So I am looking for a town hall building for my layout. I have only been able to find 1 that wasnt a european style. The one I did find im not sold on but ill get if if my choices are limited. It is the red and white from Bachman Trains. If anyone has found another I would appreciated if you could tell me where to look.
Thanks.
Take a gander at Design Preservation Models (DPM) for that vintage building. For example, DPM's First Bank Building can easily provide that downtown polished look -- "converted" to a town hall -- Also seen on eBay.
Conemaugh Road & Traction circa 1956
What scale? What do you mean by "town hall building" ? Town halls come in many sizes and shapes. What kinda place, what era?
Here is e.g. a H0 scale DPM two story small brick "County Court House" that easily could be relabeled "Town Hall": http://www.walthers.com/exec/productinfo/243-12500
Here is a 3 story H0 scale office building that Walthers call a "Rail Shops Engineering Office": http://www.walthers.com/exec/productinfo/933-2967
Walthers "Bailey Savings and Loan" : http://www.walthers.com/exec/productinfo/933-3031
Branchline's "Herman's Fire House": http://www.walthers.com/exec/productinfo/181-200
A Branchline school house: http://www.modeltrainstuff.com/Branchline-HO-644-Laser-Art-Structure-Kits-School-p/181-644.htm Go browse - don't just look at the name on the box - look at the building :-)
Smile, Stein
As mentioned, a town hall can take many looks. One town I used to live in uses the old school house, Where I now live the town hall falls in line with several current and former churches and could have been one of them. Pick a building you like the looks of and put a Town Hall sign out front.
Have fun,
Richard
A town hall can definitely take about any form one can think of. My home town used to have city Hall in an old, large farmhouse that had been expaanded several times. It was replaced in the 70s with a much more modern multi story building,giving probably 6 times the original floor space. One nearby town has theirs in what looks like a Southern Plantation main house. Another town has two downtown municipal building, city hall and police/fire in buildings that look much like some of the European buildings by Faller or Kibri. Seems to me there was a small town visited on TV where the town hall was in the town's only business, a sort of General Store/restaraunt.
Just pick out a building you feel combortable with and put up a sign saying Town Hall, City Hall, or some such thing.
Town halls come in all kinds of unlikely packages, from baroque (with gargoyles at the corners of the ornate cornices) to pole barn (with tin siding and roof - erected hastily to substitute for a more traditional building damaged by fire.) More than a few modern communities have city offices which could masquerate as real estate offices or medical facilities.
So, depending on the geographical location and history (and the era) City Hall can be anything from imposing to hilarious. More than one agricultural community, faced with declining population, sold off the old city hall and now does business in a downtown storefront. Think outside of the box.
Of course, you can always take the box, install Grandt Line doors and windows, wallpaper it with brick paper and put a cornice around the top. Add roof vents, stack pipes, a staircase shelter and (if modern) a HVAC air handler - viola! City Hall.

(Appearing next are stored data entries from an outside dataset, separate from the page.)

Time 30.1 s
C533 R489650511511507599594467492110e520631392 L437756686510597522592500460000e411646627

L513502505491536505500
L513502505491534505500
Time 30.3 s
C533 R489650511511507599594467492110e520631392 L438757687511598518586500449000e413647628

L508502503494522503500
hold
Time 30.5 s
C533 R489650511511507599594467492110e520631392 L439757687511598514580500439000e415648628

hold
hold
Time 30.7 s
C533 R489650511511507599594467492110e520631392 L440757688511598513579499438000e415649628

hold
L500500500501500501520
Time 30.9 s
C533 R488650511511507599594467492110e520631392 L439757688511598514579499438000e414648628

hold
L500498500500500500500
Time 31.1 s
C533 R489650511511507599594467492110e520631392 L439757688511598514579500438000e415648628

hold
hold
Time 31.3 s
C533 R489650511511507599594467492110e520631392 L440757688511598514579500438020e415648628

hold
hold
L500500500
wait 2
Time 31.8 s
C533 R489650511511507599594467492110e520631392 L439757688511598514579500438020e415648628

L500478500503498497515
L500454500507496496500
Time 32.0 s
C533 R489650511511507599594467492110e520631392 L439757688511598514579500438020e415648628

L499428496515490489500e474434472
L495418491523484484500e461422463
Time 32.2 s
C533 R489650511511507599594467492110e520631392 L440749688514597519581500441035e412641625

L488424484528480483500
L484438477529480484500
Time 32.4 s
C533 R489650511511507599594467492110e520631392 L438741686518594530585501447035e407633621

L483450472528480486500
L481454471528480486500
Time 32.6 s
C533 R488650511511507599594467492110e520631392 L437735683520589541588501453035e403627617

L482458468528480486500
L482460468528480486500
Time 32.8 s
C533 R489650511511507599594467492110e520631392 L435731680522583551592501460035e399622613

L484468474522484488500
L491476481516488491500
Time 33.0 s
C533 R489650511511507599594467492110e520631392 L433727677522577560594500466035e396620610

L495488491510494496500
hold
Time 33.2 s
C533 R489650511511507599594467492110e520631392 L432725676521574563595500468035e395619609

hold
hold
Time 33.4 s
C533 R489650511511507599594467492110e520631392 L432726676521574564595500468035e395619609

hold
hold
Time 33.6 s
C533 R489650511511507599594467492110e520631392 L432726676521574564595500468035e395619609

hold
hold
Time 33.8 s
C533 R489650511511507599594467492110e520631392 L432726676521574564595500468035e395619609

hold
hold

Or you can do what I've done and let it be a virtual site on the aisleway side of the fascia. City Hall doesn't have rail service.
Chuck (Modeling Central Japan in September, 1964)
Thanks for all the advice. I think I have found the one I wanted. It kinda reminds me of the Back to the Future clock tower building.
Front left is Cornerstone from Walthers
Dave
Lackawanna Route of the Phoebe Snow
c.rogers8705 Thanks for all the advice. I think I have found the one I wanted. It kinda reminds me of the Back to the Future clock tower building.
Good for you. Now, how about spending a few seconds more of your own time on giving a little more details?
What modeling scale, what era and what type of location was it? Which one did you pick - what is it called, who makes it?
Could be that the building you found will be helpful for others, too. Knowing that you ask vague questions, and that you don't interact much with people who respond to you is not necessarily much help for others :-)
How about the old Heljan / ConCor Tombstone Courthouse kit?
Perhaps this might give you an idea... Saint Charles Missouri former city hall, now houses historical society archive, where I found 100+ year old Sanborn's maps of the St. Charles Car Company/ American Car & Foundry car shops.